Dai Haojie, Zhao Kai, Zhao You, Jiang Ke, Hang Zhenyu, Huang Xin, Luo Weiping, Nie Jun, Qin Chao, Zhou Weiwen
Liyang Branch of the First Affiliated Hospital of Nanjing Medical University, The Affiliated Liyang People's Hospital of Kangda College of Nanjing Medical University, Changzhou, Jiangsu, China.
The First Clinical Medical College, Nanjing Medical University, Nanjing, Jiangsu, China.
BMC Urol. 2025 Sep 15;25(1):229. doi: 10.1186/s12894-025-01914-4.
Crotonylation, a post-translational modification, is implicated in cancer progression, but its prognostic significance in clear cell renal cell carcinoma (ccRCC) remains unclear. This study aimed to demystify crotonylation heterogeneity and establish a robust prognostic model for ccRCC.
Using multi-omics approaches, we analyzed transcriptomic data from TCGA-KIRC and GEO cohorts (GSE40435, GSE167573, GSE29609). Crotonylation scores were calculated via ssGSEA, with related gene modules identified through WGCNA. We integrated 10 machine learning algorithms to develop a prognostic model. Immune microenvironment was profiled using Cibersort, mutation landscapes via maftools, and drug sensitivity through oncoPredict. Spatial transcriptomics and single-cell data were analyzed for expression patterns, validated by qRT-PCR in 786-O and HK-2 cell lines.
Dysregulation of 16/18 crotonylation-related genes was observed in ccRCC. WGCNA revealed crotonylation related modules significantly enriched in angiogenesis, calcium/Ras signaling, and cancer stemness pathways. A 5-gene prognostic model (PLCL1, DNASE1L3, CD248, CDH13, PDGFD) demonstrated robust stratification: High-risk patients showed poorer overall survival, higher Treg infiltration, elevated tumor mutation burden and increased sensitivity to several chemotherapy approaches like Cisplatin.

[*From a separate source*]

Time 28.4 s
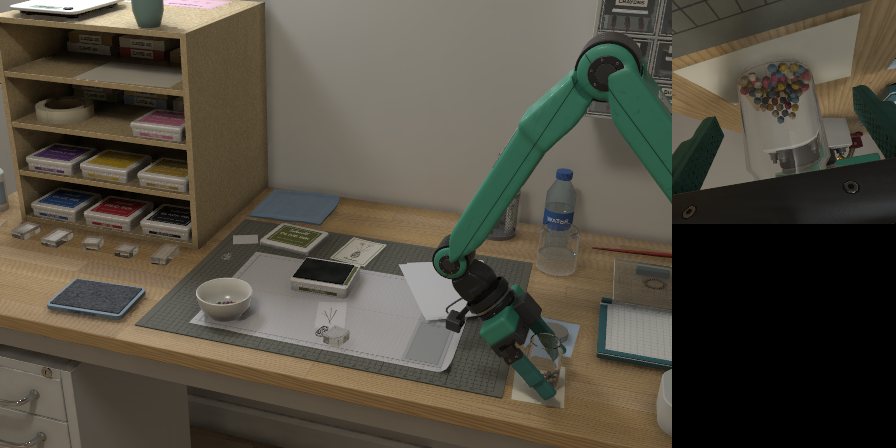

Molecular docking identified diacetylmorphine as a potential therapeutic agent (binding energy: -7.278 kcal/mol with DNASE1L3). Spatial/single-cell analyses confirmed cell-type-specific gene expression and the diffferential expression between tumor and normal cell lines was validated by qRT-PCR.
This study establishes a crotonylation-based prognostic model that effectively stratifies ccRCC risk and elucidates key mechanisms linking crotonylation heterogeneity to immune evasion, mutational burden, and metabolic reprogramming. The model offers clinical utility for personalized therapy selection.
巴豆酰化作为一种翻译后修饰,与癌症进展有关,但其在透明细胞肾细胞癌(ccRCC)中的预后意义仍不清楚。本研究旨在揭示巴豆酰化异质性,并建立一个可靠的ccRCC预后模型。
我们使用多组学方法分析了来自TCGA-KIRC和GEO队列(GSE40435、GSE167573、GSE29609)的转录组数据。通过单样本基因集富集分析(ssGSEA)计算巴豆酰化评分,并通过加权基因共表达网络分析(WGCNA)确定相关基因模块。我们整合了10种机器学习算法来开发一个预后模型。使用Cibersort分析免疫微环境,通过maftools分析突变图谱,并通过oncoPredict分析药物敏感性。对空间转录组学和单细胞数据进行表达模式分析,并在786-O和HK-2细胞系中通过qRT-PCR进行验证。
在ccRCC中观察到16/18个巴豆酰化相关基因的失调。WGCNA显示,巴豆酰化相关模块在血管生成、钙/Ras信号传导和癌症干性途径中显著富集。一个由5个基因组成的预后模型(PLCL1、DNASE1L3、CD248、CDH13、PDGFD)显示出强大的分层能力:高危患者的总生存期较差,调节性T细胞(Treg)浸润较高,肿瘤突变负担增加,对几种化疗方法(如顺铂)的敏感性增加。分子对接确定二乙酰吗啡为一种潜在治疗剂(与DNASE1L3的结合能为-7.278千卡/摩尔)。空间/单细胞分析证实了细胞类型特异性基因表达,肿瘤和正常细胞系之间的差异表达通过qRT-PCR得到验证。
本研究建立了一个基于巴豆酰化的预后模型,该模型有效地对ccRCC风险进行分层,并阐明了将巴豆酰化异质性与免疫逃逸、突变负担和代谢重编程联系起来的关键机制。该模型为个性化治疗选择提供了临床实用性。